Because symptoms are similar to those of other disorders of the urinary bladder and because there is no definitive test to identify IC / PBS, doctors must rule out other treatable conditions before considering a diagnosis of IC / PBS. The most common of these diseases in both genders are urinary tract infections and bladder cancer. IC / PBS is not associated with any increased risk in developing cancer. In men, common diseases include chronic prostatitis or chronic pelvic pain syndrome.

The diagnosis of IC / PBS in the general population is based on

  • presence of pain related to the bladder, usually accompanied by frequency and urgency
  • absence of other diseases that could cause the symptoms

Diagnostic tests that help in ruling out other diseases include urinalysis, urine culture, cystoscopy, biopsy of the bladder wall, distention of the bladder under anesthesia, urine cytology, and laboratory examination of prostate secretions.
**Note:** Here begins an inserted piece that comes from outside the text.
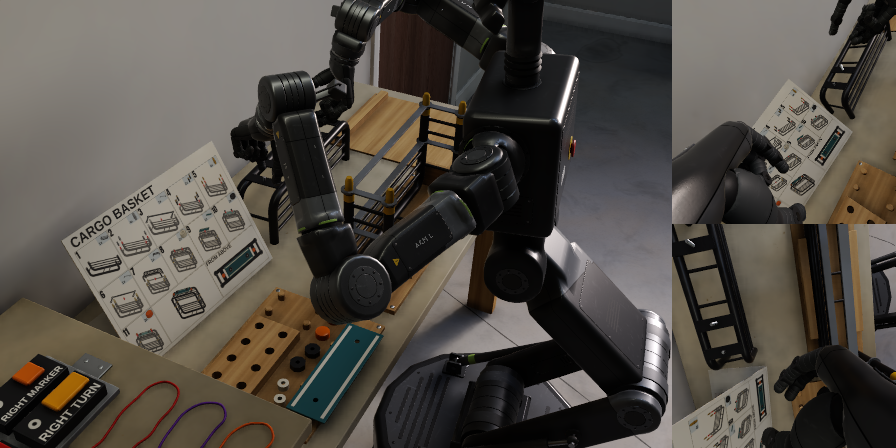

Urinalysis and Urine Culture

Examining urine under a microscope and culturing the urine can detect and identify the primary organisms that are known to infect the urinary tract and that may cause symptoms similar to IC / PBS. A urine sample is obtained either by catheterization or by the "clean catch" method. For a clean catch, the patient washes the genital area before collecting urine "midstream" in a sterile container. White and red blood cells and bacteria in the urine may indicate an infection of the urinary tract, which can be treated with an antibiotic. If urine is sterile for weeks or months while symptoms persist, the doctor may consider a diagnosis of IC / PBS.